SUMMARY AND COMMENTS ON JORGEN RANDERS' GLOBAL FORECAST FOR NEXT 40 YEARS

2052: A Global Forecast for the Next Forty Years. Report to the Club of Rome. Jorgen Randers (Prof of Climate Strategy, BI Norwegian Business School, Oslo). White River Junction VT: Chelsea Green, June 2012, 392p, $24.95pb. (www.2052.info)

A report to the CoR commemorating the 40th anniversary of The Limits to Growth, written by one of the four original authors.  This broad forecast is “an informed guess tracing the big lines in what I see as the probable global evolution toward 2052…the most likely global roadmap to 2052 so that I would know what I am in for.”  Since publication of Limits in 1972, “humanity remains in solid overshoot…and we can discern the early signs of the coming gradual destruction of the ecosystem.”  (p.xv)

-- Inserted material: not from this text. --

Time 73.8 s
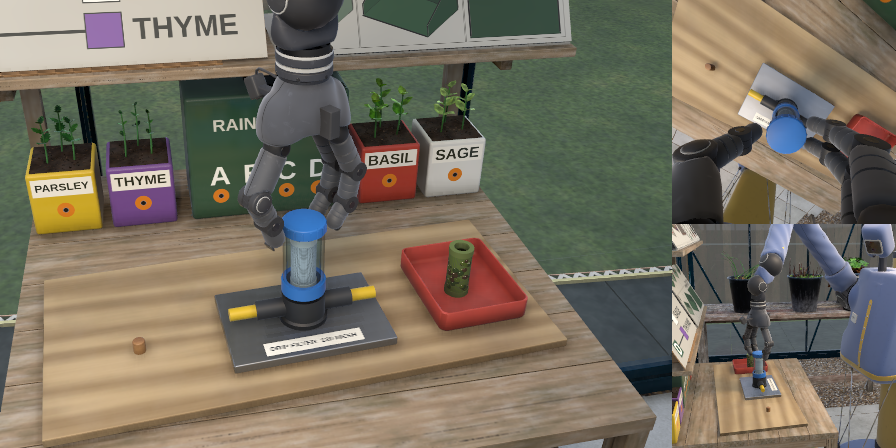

Five Big Issues toward 2052

The big question is how fast the transition to sustainability will happen…the sustainability revolution has started, but is still in its infancy.” (p13)  The transition will require fundamental change to a number of the systems that govern current world developments.  The next 40 years will be strongly influenced by how we handle five central issues:

1) The End of Uncontrolled Capitalism: “slow and insufficient response to our challenges will dominate”; old-fashioned capitalism will survive in parts of the world, but will be strongly modified elsewhere;

2) The End of Economic Growth: continuing technological advance will come to our partial rescue, but lack of space and cheap resources will force solutions with a lower ecological footprint to fit within the carrying capacity of the planet;

3) The End of Slow Democracy: the fundamental question is whether democracies will agree on a stronger state and faster decision-making before we run into the brick wall of self-reinforcing climate change;

4) Intergenerational Conflict: the era of generational harmony will come to an end, leading to slower economic growth and a smaller pie to share;

5) The End of Stable Climate: negative impacts will be significant, but not disastrous before 2052; there will be more droughts and floods, and sea level will be 0.3 meters higher; “self-reinforcing climate change will be worry number one, with methane gas emissions from the melting tundra leading to further temperature increase, which in turn will melt even more tundra”  (p47); the world will still be operational, but with higher operating costs and scary prospects for the rest of the 21C.